On 26 April 2011 21:41, Richard Cyganiak <richard at cyganiak.de> wrote:
> The workbench/workshop metaphor doesn't work for me at all.

As a side issue, to be clear, my intent with "Workbench" and
"Workshop" was that they are quite different things.  Re. Workshop, I
was trying to come up with a term for a user account, which can
represent both an organisation or an individual user (as per
Friedrich's idea).  Perhaps "Foundry" is better, so at least the words
actually *sound* different :)

The point about a Foundry is that we are making the role of a user
explicit.  At the moment, a user is a type of librarian.  In this
alternative vision, a user is someone who not only catalogs the data,
but usually *but not necessarily) also does stuff with it to make it
interesting or useful.

A Visitor, IMO, is a separate role we need to be clear about.  I think
they're pretty much always someone who has googled for something like
"fire incidents in the UK" and wants to know the number of fire
incidents in their area in the past year; or someone who is checking
the source of a journalist's report about local council budgeting.

> The first-class items on CKAN should be, broadly speaking, some sort of
> collections of data. A workbench/workshop, on the other hand, is a
> tool for manipulating these first-class items.

No, I see it as primarily a collection of data, with some
supplementary tools for making it useful / meaningful.  Perhaps the
metaphor is flawed and we should just call it something neutral like a
Dataset, but I'm worried that this term is overloaded.  We need a more
precise definition of what our collections are *for*.  Right now,
Packages are things (i.e. "resources") that the uploader considers
related, for *any* value of "related"; but that relationship is then
more-or-less set, for better or worse, in that Package, because a
resource can only ever be in one Package.

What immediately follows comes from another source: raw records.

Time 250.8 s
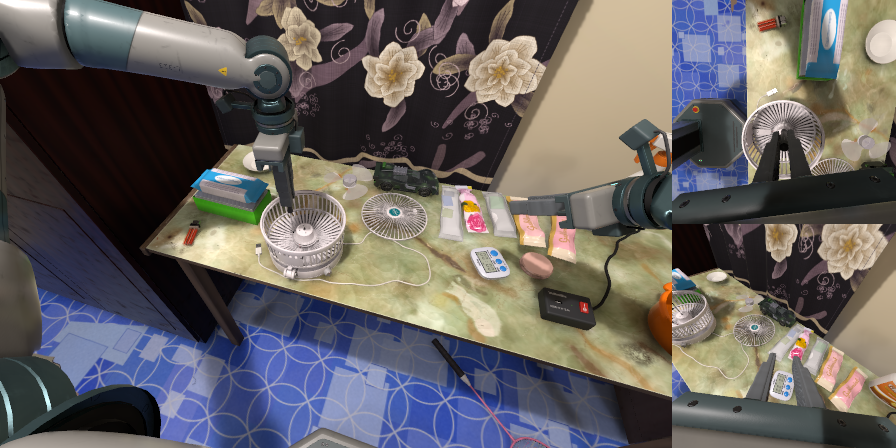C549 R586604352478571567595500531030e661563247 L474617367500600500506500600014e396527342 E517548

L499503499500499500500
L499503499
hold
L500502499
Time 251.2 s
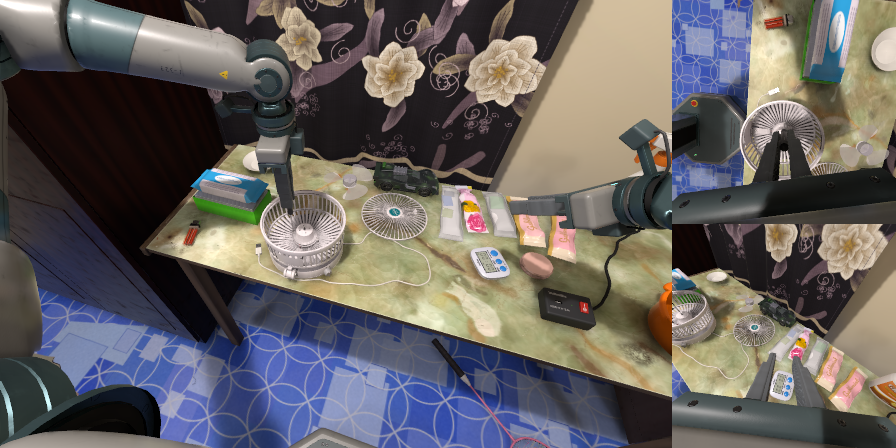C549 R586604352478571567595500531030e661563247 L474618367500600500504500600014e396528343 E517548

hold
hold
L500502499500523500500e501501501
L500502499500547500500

> It is something where I take my dataset, do some stuff with it,
> and bring it back in some modified form (at which point it may still
> be the same or a new artifact -- that's a separate question). If I
> were a new visitor of ckan.net and heard that it's about
> workshops/workbenches for data, I'd totally get the wrong idea.
> It's kind of confusing the tools and their inputs/outputs, IMHO.

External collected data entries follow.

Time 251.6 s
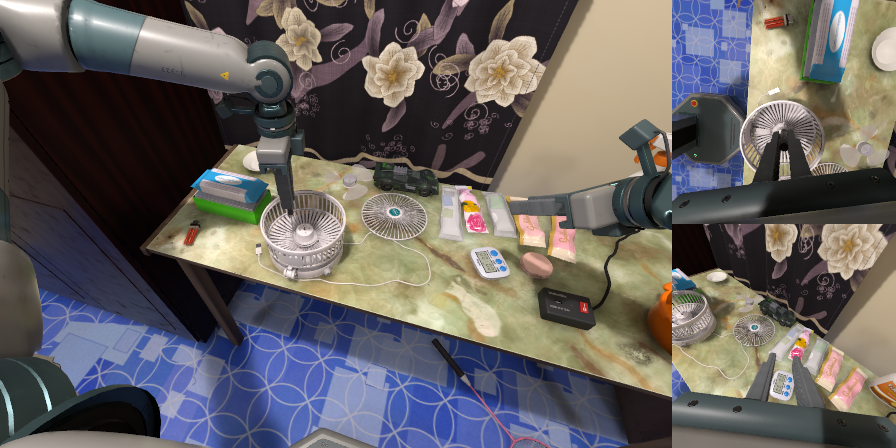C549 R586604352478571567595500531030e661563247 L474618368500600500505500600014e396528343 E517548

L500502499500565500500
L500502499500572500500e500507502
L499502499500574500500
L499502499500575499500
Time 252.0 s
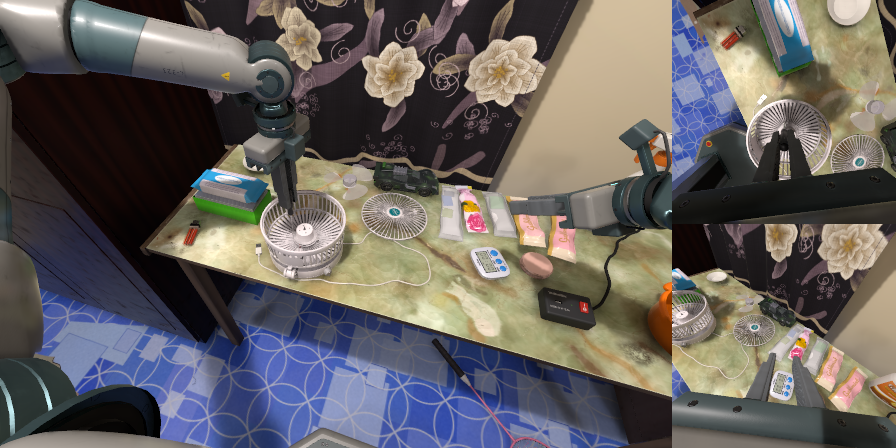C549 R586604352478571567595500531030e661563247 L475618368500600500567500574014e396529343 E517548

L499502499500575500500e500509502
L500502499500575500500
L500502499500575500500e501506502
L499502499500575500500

As per the other thread today, casual users *already* find CKAN
confusing.  They don't understand what it's for.  Even people somewhat
connected with the Open Data scene get confused.  Re-imagining what
CKAN is f(I think) part of the solution for actually clarifying its
purpose.

There are three roles that I think currently understand (to varying
degrees) ckan.net, what we could call the Researcher, the Author, and
the Data Wrangler.  The Researcher is typically an academic; the
Author is typically a representative of an organisation that wants to
"do open data"; the Wranglers is typically a hacktivist.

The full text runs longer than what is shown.